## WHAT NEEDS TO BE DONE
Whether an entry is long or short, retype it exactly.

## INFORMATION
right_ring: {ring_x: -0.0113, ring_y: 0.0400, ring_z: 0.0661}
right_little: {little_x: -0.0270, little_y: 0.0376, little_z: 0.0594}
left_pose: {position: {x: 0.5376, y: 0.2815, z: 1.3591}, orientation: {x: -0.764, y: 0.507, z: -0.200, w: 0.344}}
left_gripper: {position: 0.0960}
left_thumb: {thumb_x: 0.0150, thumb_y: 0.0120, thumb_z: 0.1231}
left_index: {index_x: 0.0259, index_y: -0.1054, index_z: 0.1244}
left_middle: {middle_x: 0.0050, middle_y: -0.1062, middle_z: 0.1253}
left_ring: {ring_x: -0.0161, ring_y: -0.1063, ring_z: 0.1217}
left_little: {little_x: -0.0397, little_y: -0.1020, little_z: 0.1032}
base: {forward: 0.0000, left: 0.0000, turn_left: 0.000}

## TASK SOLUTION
right_ring: {ring_x: -0.0113, ring_y: 0.0400, ring_z: 0.0661}
right_little: {little_x: -0.0270, little_y: 0.0376, little_z: 0.0594}
left_pose: {position: {x: 0.5376, y: 0.2815, z: 1.3591}, orientation: {x: -0.764, y: 0.507, z: -0.200, w: 0.344}}
left_gripper: {position: 0.0960}
left_thumb: {thumb_x: 0.0150, thumb_y: 0.0120, thumb_z: 0.1231}
left_index: {index_x: 0.0259, index_y: -0.1054, index_z: 0.1244}
left_middle: {middle_x: 0.0050, middle_y: -0.1062, middle_z: 0.1253}
left_ring: {ring_x: -0.0161, ring_y: -0.1063, ring_z: 0.1217}
left_little: {little_x: -0.0397, little_y: -0.1020, little_z: 0.1032}
base: {forward: 0.0000, left: 0.0000, turn_left: 0.000}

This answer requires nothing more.